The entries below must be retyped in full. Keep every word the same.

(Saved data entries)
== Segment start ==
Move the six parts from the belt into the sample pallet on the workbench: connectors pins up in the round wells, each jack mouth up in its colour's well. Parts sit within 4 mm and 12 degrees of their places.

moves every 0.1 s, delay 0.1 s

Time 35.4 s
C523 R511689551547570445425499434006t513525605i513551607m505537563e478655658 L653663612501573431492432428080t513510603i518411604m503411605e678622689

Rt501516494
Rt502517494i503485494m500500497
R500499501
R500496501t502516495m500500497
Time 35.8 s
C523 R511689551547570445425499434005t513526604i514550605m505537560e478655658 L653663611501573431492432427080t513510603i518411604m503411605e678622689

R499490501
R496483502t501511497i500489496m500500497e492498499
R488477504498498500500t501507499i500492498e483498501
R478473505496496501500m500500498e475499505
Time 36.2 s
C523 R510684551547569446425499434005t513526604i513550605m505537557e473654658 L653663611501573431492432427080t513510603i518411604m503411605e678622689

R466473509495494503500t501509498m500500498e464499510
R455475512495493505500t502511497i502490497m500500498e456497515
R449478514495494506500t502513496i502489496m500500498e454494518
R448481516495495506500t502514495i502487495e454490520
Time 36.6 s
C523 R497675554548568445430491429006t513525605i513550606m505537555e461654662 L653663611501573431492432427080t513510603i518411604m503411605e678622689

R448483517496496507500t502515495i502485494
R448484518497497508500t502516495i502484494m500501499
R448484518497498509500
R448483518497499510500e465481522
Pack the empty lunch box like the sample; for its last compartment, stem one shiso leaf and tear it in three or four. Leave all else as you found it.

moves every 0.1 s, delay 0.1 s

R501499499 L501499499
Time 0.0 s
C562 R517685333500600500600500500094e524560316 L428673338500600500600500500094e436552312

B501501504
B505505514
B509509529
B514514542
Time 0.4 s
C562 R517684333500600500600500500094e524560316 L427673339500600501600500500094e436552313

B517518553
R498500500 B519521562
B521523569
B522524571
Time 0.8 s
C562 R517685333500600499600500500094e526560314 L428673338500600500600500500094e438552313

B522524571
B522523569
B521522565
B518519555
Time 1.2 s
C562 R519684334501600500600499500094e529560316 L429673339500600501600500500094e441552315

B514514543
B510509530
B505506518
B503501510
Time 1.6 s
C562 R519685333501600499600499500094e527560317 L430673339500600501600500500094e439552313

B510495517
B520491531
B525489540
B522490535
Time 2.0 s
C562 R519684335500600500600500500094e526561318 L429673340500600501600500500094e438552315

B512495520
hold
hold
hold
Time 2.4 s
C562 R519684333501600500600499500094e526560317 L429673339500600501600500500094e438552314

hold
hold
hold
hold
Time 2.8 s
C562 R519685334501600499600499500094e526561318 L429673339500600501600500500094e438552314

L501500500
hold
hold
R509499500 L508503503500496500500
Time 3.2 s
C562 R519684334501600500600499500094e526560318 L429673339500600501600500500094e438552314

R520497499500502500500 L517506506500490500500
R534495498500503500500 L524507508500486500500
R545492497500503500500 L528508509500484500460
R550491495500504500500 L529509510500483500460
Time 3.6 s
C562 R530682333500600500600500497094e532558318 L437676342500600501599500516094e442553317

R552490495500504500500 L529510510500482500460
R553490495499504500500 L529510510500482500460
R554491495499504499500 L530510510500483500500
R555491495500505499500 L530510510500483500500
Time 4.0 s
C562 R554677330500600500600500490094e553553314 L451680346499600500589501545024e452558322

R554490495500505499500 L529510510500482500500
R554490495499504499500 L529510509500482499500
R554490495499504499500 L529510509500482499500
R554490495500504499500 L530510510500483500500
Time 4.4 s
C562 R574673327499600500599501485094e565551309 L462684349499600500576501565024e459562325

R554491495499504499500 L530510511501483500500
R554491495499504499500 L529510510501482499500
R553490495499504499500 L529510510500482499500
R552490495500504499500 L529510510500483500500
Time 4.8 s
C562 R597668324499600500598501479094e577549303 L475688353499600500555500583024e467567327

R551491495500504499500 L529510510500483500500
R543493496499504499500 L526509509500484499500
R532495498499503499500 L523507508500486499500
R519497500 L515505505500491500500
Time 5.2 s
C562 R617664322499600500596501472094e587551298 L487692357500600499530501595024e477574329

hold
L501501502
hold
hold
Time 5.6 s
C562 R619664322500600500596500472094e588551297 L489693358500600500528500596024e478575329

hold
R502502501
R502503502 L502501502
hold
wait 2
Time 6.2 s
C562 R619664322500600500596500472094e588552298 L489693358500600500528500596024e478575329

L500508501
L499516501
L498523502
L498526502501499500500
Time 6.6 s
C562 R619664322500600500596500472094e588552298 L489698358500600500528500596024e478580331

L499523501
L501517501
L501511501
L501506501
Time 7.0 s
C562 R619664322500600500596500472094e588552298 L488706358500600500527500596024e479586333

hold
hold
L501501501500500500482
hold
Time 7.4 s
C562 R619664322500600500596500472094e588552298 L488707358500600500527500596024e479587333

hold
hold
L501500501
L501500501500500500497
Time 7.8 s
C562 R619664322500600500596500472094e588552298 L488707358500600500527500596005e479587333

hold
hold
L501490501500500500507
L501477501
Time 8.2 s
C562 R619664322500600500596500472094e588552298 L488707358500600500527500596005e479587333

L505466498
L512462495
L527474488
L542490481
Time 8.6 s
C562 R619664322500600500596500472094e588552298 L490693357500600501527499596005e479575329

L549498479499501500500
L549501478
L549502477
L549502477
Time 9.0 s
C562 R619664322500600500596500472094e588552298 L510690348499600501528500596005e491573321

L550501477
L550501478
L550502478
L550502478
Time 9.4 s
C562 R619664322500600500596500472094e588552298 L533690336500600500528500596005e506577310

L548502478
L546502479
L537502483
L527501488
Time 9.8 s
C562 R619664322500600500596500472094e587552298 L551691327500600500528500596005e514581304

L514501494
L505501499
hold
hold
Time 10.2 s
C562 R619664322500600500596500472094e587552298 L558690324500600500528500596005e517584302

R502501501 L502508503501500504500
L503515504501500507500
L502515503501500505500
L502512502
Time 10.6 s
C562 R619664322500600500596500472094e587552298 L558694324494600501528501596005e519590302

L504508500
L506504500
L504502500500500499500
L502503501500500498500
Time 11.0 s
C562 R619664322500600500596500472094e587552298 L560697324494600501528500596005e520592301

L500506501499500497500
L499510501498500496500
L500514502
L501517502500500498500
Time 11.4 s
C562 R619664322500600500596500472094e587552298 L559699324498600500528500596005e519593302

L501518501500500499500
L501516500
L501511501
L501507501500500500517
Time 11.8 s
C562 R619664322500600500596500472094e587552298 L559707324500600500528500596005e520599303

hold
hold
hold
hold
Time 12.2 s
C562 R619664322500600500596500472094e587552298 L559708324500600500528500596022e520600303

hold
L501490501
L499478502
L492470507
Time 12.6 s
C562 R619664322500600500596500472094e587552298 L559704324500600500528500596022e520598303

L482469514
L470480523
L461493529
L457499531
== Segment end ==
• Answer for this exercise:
Move the six parts from the belt into the sample pallet on the workbench: connectors pins up in the round wells, each jack mouth up in its colour's well. Parts sit within 4 mm and 12 degrees of their places.

moves every 0.1 s, delay 0.1 s

Time 35.4 s
C523 R511689551547570445425499434006t513525605i513551607m505537563e478655658 L653663612501573431492432428080t513510603i518411604m503411605e678622689

Rt501516494
Rt502517494i503485494m500500497
R500499501
R500496501t502516495m500500497
Time 35.8 s
C523 R511689551547570445425499434005t513526604i514550605m505537560e478655658 L653663611501573431492432427080t513510603i518411604m503411605e678622689

R499490501
R496483502t501511497i500489496m500500497e492498499
R488477504498498500500t501507499i500492498e483498501
R478473505496496501500m500500498e475499505
Time 36.2 s
C523 R510684551547569446425499434005t513526604i513550605m505537557e473654658 L653663611501573431492432427080t513510603i518411604m503411605e678622689

R466473509495494503500t501509498m500500498e464499510
R455475512495493505500t502511497i502490497m500500498e456497515
R449478514495494506500t502513496i502489496m500500498e454494518
R448481516495495506500t502514495i502487495e454490520
Time 36.6 s
C523 R497675554548568445430491429006t513525605i513550606m505537555e461654662 L653663611501573431492432427080t513510603i518411604m503411605e678622689

R448483517496496507500t502515495i502485494
R448484518497497508500t502516495i502484494m500501499
R448484518497498509500
R448483518497499510500e465481522
Pack the empty lunch box like the sample; for its last compartment, stem one shiso leaf and tear it in three or four. Leave all else as you found it.

moves every 0.1 s, delay 0.1 s

R501499499 L501499499
Time 0.0 s
C562 R517685333500600500600500500094e524560316 L428673338500600500600500500094e436552312

B501501504
B505505514
B509509529
B514514542
Time 0.4 s
C562 R517684333500600500600500500094e524560316 L427673339500600501600500500094e436552313

B517518553
R498500500 B519521562
B521523569
B522524571
Time 0.8 s
C562 R517685333500600499600500500094e526560314 L428673338500600500600500500094e438552313

B522524571
B522523569
B521522565
B518519555
Time 1.2 s
C562 R519684334501600500600499500094e529560316 L429673339500600501600500500094e441552315

B514514543
B510509530
B505506518
B503501510
Time 1.6 s
C562 R519685333501600499600499500094e527560317 L430673339500600501600500500094e439552313

B510495517
B520491531
B525489540
B522490535
Time 2.0 s
C562 R519684335500600500600500500094e526561318 L429673340500600501600500500094e438552315

B512495520
hold
hold
hold
Time 2.4 s
C562 R519684333501600500600499500094e526560317 L429673339500600501600500500094e438552314

hold
hold
hold
hold
Time 2.8 s
C562 R519685334501600499600499500094e526561318 L429673339500600501600500500094e438552314

L501500500
hold
hold
R509499500 L508503503500496500500
Time 3.2 s
C562 R519684334501600500600499500094e526560318 L429673339500600501600500500094e438552314

R520497499500502500500 L517506506500490500500
R534495498500503500500 L524507508500486500500
R545492497500503500500 L528508509500484500460
R550491495500504500500 L529509510500483500460
Time 3.6 s
C562 R530682333500600500600500497094e532558318 L437676342500600501599500516094e442553317

R552490495500504500500 L529510510500482500460
R553490495499504500500 L529510510500482500460
R554491495499504499500 L530510510500483500500
R555491495500505499500 L530510510500483500500
Time 4.0 s
C562 R554677330500600500600500490094e553553314 L451680346499600500589501545024e452558322

R554490495500505499500 L529510510500482500500
R554490495499504499500 L529510509500482499500
R554490495499504499500 L529510509500482499500
R554490495500504499500 L530510510500483500500
Time 4.4 s
C562 R574673327499600500599501485094e565551309 L462684349499600500576501565024e459562325

R554491495499504499500 L530510511501483500500
R554491495499504499500 L529510510501482499500
R553490495499504499500 L529510510500482499500
R552490495500504499500 L529510510500483500500
Time 4.8 s
C562 R597668324499600500598501479094e577549303 L475688353499600500555500583024e467567327

R551491495500504499500 L529510510500483500500
R543493496499504499500 L526509509500484499500
R532495498499503499500 L523507508500486499500
R519497500 L515505505500491500500
Time 5.2 s
C562 R617664322499600500596501472094e587551298 L487692357500600499530501595024e477574329

hold
L501501502
hold
hold
Time 5.6 s
C562 R619664322500600500596500472094e588551297 L489693358500600500528500596024e478575329

hold
R502502501
R502503502 L502501502
hold
wait 2
Time 6.2 s
C562 R619664322500600500596500472094e588552298 L489693358500600500528500596024e478575329

L500508501
L499516501
L498523502
L498526502501499500500
Time 6.6 s
C562 R619664322500600500596500472094e588552298 L489698358500600500528500596024e478580331

L499523501
L501517501
L501511501
L501506501
Time 7.0 s
C562 R619664322500600500596500472094e588552298 L488706358500600500527500596024e479586333

hold
hold
L501501501500500500482
hold
Time 7.4 s
C562 R619664322500600500596500472094e588552298 L488707358500600500527500596024e479587333

hold
hold
L501500501
L501500501500500500497
Time 7.8 s
C562 R619664322500600500596500472094e588552298 L488707358500600500527500596005e479587333

hold
hold
L501490501500500500507
L501477501
Time 8.2 s
C562 R619664322500600500596500472094e588552298 L488707358500600500527500596005e479587333

L505466498
L512462495
L527474488
L542490481
Time 8.6 s
C562 R619664322500600500596500472094e588552298 L490693357500600501527499596005e479575329

L549498479499501500500
L549501478
L549502477
L549502477
Time 9.0 s
C562 R619664322500600500596500472094e588552298 L510690348499600501528500596005e491573321

L550501477
L550501478
L550502478
L550502478
Time 9.4 s
C562 R619664322500600500596500472094e588552298 L533690336500600500528500596005e506577310

L548502478
L546502479
L537502483
L527501488
Time 9.8 s
C562 R619664322500600500596500472094e587552298 L551691327500600500528500596005e514581304

L514501494
L505501499
hold
hold
Time 10.2 s
C562 R619664322500600500596500472094e587552298 L558690324500600500528500596005e517584302

R502501501 L502508503501500504500
L503515504501500507500
L502515503501500505500
L502512502
Time 10.6 s
C562 R619664322500600500596500472094e587552298 L558694324494600501528501596005e519590302

L504508500
L506504500
L504502500500500499500
L502503501500500498500
Time 11.0 s
C562 R619664322500600500596500472094e587552298 L560697324494600501528500596005e520592301

L500506501499500497500
L499510501498500496500
L500514502
L501517502500500498500
Time 11.4 s
C562 R619664322500600500596500472094e587552298 L559699324498600500528500596005e519593302

L501518501500500499500
L501516500
L501511501
L501507501500500500517
Time 11.8 s
C562 R619664322500600500596500472094e587552298 L559707324500600500528500596005e520599303

hold
hold
hold
hold
Time 12.2 s
C562 R619664322500600500596500472094e587552298 L559708324500600500528500596022e520600303

hold
L501490501
L499478502
L492470507
Time 12.6 s
C562 R619664322500600500596500472094e587552298 L559704324500600500528500596022e520598303

L482469514
L470480523
L461493529
L457499531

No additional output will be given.